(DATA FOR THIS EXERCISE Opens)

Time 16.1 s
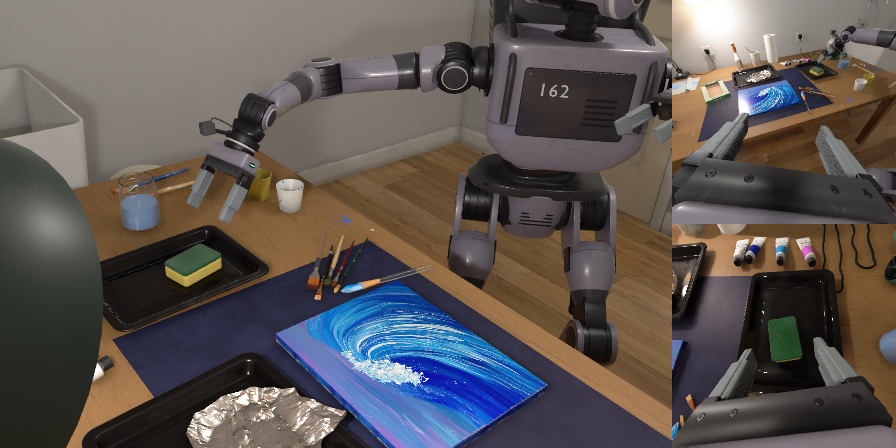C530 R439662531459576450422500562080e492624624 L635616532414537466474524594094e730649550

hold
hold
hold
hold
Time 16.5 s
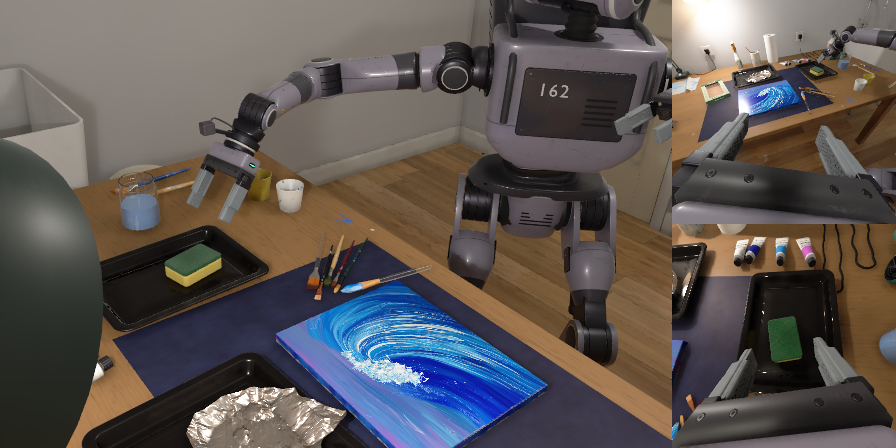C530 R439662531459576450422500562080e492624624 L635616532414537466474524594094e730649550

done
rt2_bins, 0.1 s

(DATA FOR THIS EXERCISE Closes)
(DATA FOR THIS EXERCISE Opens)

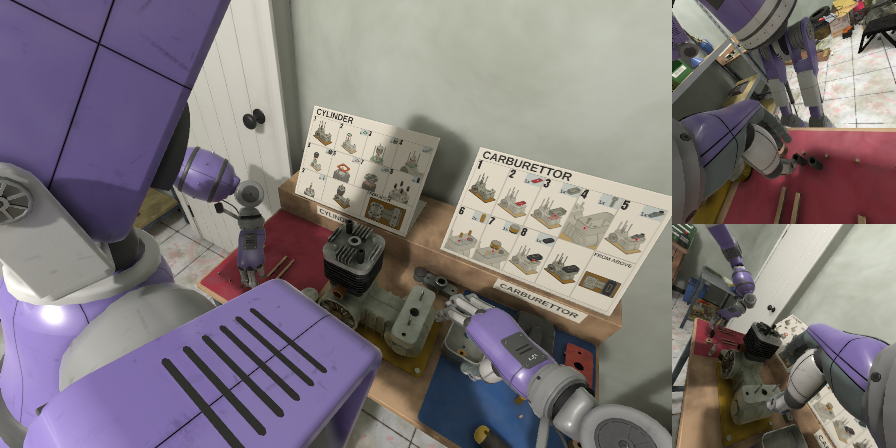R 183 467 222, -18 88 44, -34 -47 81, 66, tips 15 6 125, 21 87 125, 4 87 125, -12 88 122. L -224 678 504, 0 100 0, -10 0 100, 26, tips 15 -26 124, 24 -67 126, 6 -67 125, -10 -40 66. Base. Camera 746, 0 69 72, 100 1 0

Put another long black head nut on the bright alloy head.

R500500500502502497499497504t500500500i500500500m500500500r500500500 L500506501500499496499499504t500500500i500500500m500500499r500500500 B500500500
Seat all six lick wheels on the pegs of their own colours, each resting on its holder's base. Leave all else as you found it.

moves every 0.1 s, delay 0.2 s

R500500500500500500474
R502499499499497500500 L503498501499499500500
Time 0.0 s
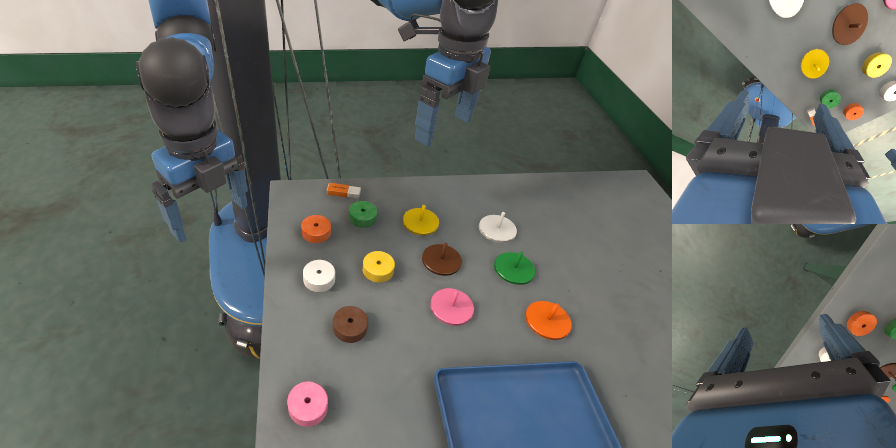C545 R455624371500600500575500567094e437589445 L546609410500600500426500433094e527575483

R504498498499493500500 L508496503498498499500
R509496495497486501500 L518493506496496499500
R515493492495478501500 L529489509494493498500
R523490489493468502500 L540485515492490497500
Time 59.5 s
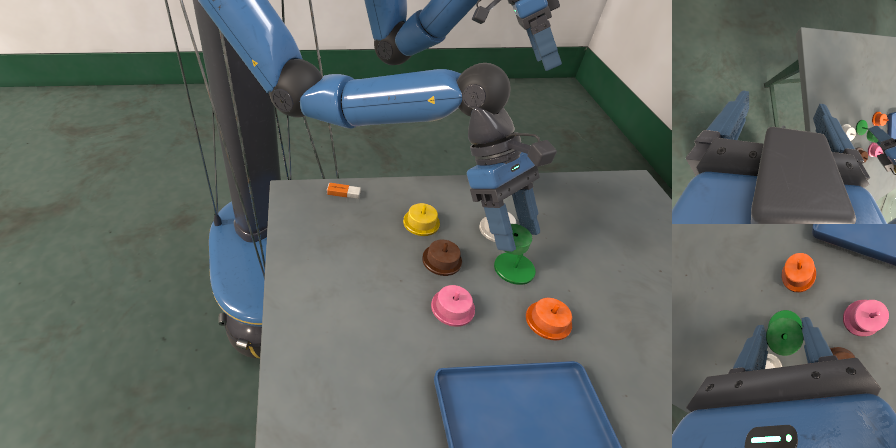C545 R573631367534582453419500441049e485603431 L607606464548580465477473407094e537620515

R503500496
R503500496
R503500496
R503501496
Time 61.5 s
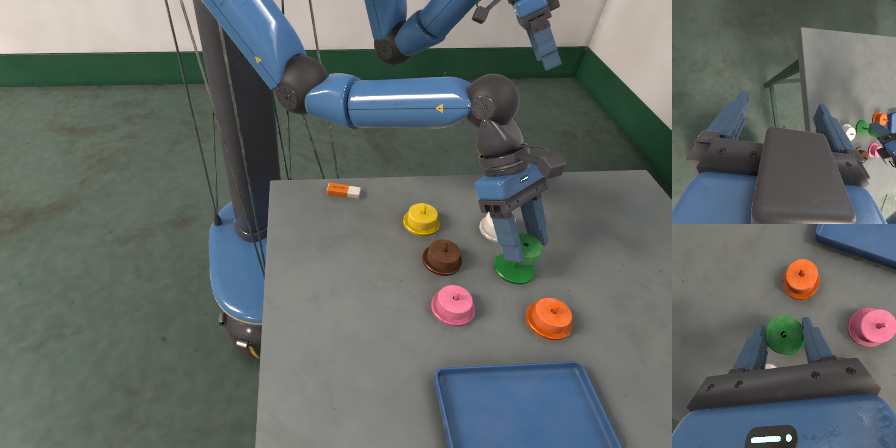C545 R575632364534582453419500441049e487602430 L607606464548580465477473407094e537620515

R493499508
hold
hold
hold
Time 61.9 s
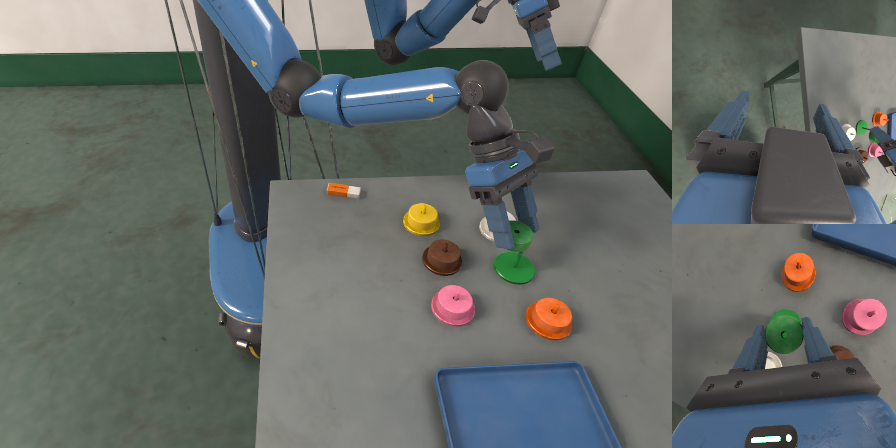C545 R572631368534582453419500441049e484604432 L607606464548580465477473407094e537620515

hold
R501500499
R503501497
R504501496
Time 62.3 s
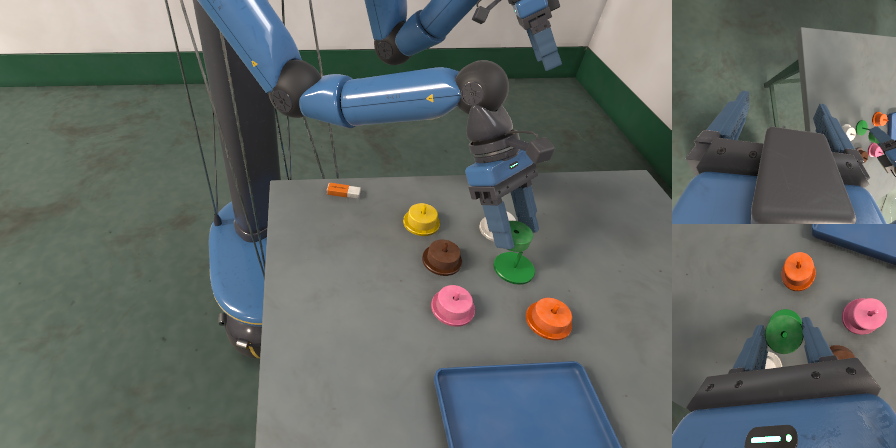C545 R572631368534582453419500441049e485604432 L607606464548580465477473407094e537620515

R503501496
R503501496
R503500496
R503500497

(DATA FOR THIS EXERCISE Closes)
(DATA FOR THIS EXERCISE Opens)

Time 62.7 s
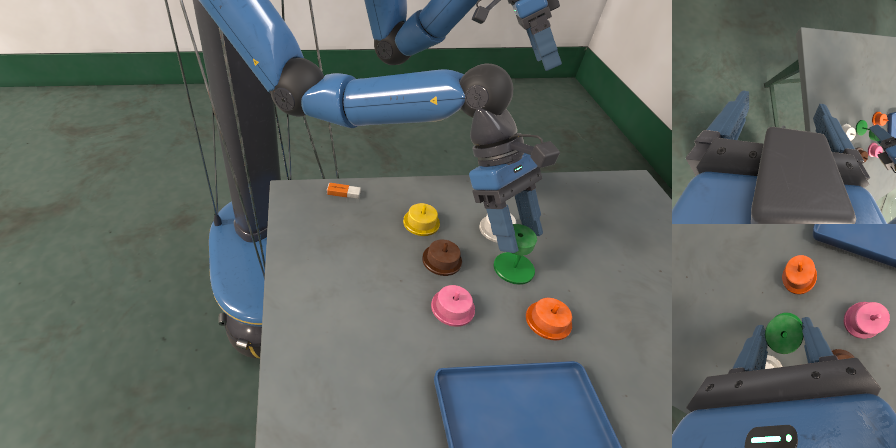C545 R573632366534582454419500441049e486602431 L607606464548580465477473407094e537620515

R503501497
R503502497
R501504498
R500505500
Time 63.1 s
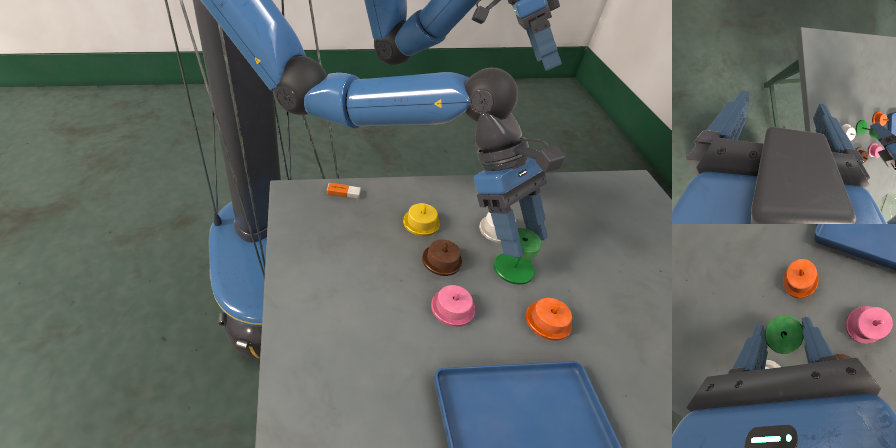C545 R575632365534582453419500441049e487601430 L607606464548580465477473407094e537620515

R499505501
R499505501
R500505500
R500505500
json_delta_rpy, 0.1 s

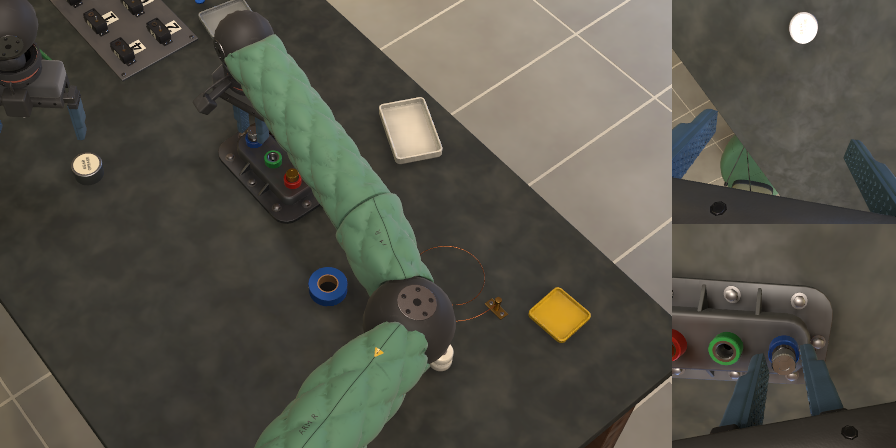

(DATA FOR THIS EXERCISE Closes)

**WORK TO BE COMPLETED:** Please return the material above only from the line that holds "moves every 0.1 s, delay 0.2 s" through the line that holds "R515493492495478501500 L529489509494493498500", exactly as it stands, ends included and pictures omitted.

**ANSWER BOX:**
moves every 0.1 s, delay 0.2 s

R500500500500500500474
R502499499499497500500 L503498501499499500500
Time 0.0 s
C545 R455624371500600500575500567094e437589445 L546609410500600500426500433094e527575483

R504498498499493500500 L508496503498498499500
R509496495497486501500 L518493506496496499500
R515493492495478501500 L529489509494493498500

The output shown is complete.